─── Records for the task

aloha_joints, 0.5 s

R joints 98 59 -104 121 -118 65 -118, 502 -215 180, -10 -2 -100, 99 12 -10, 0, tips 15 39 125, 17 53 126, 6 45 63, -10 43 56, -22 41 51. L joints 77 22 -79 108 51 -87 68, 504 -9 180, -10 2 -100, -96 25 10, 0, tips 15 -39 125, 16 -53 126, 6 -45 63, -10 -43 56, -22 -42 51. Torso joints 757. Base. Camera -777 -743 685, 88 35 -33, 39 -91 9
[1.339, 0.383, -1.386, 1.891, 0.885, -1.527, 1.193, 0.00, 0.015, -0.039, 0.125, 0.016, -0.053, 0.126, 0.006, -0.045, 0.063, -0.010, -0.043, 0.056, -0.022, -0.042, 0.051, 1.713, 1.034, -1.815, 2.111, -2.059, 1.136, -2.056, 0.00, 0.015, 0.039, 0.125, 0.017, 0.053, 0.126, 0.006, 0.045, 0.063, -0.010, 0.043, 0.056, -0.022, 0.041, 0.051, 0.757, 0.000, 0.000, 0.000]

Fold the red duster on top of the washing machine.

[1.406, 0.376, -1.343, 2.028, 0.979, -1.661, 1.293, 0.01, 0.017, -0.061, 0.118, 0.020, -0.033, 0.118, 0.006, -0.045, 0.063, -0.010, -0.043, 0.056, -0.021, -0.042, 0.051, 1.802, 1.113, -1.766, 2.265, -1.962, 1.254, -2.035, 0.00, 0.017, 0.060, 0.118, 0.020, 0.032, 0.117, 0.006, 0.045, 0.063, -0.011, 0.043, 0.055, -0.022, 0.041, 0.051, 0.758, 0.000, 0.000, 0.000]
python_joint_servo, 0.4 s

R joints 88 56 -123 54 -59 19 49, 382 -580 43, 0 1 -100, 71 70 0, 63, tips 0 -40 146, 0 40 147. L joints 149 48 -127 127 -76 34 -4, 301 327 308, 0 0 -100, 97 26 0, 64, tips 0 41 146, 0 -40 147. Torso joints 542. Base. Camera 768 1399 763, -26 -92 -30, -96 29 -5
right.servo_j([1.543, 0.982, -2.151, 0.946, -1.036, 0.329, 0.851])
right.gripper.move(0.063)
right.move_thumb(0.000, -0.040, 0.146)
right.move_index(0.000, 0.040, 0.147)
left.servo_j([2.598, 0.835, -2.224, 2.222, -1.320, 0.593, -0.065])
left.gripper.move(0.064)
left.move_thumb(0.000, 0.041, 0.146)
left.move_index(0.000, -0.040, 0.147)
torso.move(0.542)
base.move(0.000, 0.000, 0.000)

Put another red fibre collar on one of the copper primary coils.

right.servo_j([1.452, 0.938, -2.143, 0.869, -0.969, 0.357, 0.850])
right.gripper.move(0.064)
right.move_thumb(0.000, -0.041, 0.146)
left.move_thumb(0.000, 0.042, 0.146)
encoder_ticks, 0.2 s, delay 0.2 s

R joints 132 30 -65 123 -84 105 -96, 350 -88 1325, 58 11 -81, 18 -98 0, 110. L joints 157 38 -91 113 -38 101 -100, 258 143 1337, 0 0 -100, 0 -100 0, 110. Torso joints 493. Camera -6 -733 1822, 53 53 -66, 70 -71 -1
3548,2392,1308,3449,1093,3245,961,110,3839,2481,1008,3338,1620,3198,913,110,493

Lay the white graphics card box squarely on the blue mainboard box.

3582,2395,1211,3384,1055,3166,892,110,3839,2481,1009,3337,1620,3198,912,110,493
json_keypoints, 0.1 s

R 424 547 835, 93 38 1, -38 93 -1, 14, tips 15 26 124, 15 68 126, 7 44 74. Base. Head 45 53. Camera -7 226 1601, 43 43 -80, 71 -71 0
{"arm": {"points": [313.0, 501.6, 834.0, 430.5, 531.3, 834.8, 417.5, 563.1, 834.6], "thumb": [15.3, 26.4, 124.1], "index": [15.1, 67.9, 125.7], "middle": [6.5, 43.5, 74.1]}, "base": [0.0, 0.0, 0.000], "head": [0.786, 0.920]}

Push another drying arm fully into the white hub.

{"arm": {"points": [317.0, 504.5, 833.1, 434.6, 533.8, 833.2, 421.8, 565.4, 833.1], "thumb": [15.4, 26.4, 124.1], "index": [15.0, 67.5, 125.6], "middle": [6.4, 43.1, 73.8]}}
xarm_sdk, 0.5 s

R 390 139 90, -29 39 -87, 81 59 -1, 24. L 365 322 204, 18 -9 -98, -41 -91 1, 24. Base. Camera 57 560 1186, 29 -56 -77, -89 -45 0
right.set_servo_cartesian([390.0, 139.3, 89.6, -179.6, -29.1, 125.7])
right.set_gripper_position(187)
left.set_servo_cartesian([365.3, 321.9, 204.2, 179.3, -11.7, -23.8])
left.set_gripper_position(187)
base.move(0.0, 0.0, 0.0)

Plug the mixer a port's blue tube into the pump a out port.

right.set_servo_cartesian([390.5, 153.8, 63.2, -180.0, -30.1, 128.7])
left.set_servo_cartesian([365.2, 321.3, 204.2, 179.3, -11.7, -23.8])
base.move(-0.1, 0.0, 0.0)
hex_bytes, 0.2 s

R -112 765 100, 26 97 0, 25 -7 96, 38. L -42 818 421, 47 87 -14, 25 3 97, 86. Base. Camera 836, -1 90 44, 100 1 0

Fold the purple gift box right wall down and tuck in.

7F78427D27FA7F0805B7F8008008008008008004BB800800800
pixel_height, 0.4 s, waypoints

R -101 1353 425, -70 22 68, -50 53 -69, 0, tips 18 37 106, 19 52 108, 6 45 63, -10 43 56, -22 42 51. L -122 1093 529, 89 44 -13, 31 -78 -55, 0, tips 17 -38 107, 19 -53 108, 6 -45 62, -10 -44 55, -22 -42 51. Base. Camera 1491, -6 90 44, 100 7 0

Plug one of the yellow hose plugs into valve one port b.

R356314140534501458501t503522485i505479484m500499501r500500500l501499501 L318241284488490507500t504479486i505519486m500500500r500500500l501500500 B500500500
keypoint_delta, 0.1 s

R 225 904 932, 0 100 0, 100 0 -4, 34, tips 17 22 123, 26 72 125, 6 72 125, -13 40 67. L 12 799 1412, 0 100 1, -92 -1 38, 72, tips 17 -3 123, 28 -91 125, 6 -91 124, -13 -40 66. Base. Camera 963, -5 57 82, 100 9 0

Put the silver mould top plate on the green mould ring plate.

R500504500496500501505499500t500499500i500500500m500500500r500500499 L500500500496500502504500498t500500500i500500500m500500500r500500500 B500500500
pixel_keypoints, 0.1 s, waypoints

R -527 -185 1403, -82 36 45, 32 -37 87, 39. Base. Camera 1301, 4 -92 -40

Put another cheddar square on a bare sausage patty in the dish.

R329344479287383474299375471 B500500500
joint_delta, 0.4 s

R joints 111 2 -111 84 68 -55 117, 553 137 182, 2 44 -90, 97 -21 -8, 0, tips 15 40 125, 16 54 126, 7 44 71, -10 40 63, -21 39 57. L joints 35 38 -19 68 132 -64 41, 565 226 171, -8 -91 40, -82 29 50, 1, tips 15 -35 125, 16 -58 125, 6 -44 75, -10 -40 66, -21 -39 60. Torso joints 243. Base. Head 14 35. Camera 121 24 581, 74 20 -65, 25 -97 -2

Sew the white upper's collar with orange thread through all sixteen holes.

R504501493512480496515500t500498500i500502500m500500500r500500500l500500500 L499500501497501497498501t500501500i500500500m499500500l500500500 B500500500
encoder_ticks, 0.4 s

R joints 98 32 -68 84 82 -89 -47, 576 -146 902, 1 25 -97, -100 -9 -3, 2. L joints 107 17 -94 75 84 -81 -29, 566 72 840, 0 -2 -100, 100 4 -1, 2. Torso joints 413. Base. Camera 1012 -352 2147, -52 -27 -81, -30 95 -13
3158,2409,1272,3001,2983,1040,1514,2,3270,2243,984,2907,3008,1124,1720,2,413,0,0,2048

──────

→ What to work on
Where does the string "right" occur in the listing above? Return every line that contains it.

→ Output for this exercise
right.servo_j([1.543, 0.982, -2.151, 0.946, -1.036, 0.329, 0.851])
right.gripper.move(0.063)
right.move_thumb(0.000, -0.040, 0.146)
right.move_index(0.000, 0.040, 0.147)
right.servo_j([1.452, 0.938, -2.143, 0.869, -0.969, 0.357, 0.850])
right.gripper.move(0.064)
right.move_thumb(0.000, -0.041, 0.146)
right.set_servo_cartesian([390.0, 139.3, 89.6, -179.6, -29.1, 125.7])
right.set_gripper_position(187)
right.set_servo_cartesian([390.5, 153.8, 63.2, -180.0, -30.1, 128.7])
Fold the purple gift box right wall down and tuck in.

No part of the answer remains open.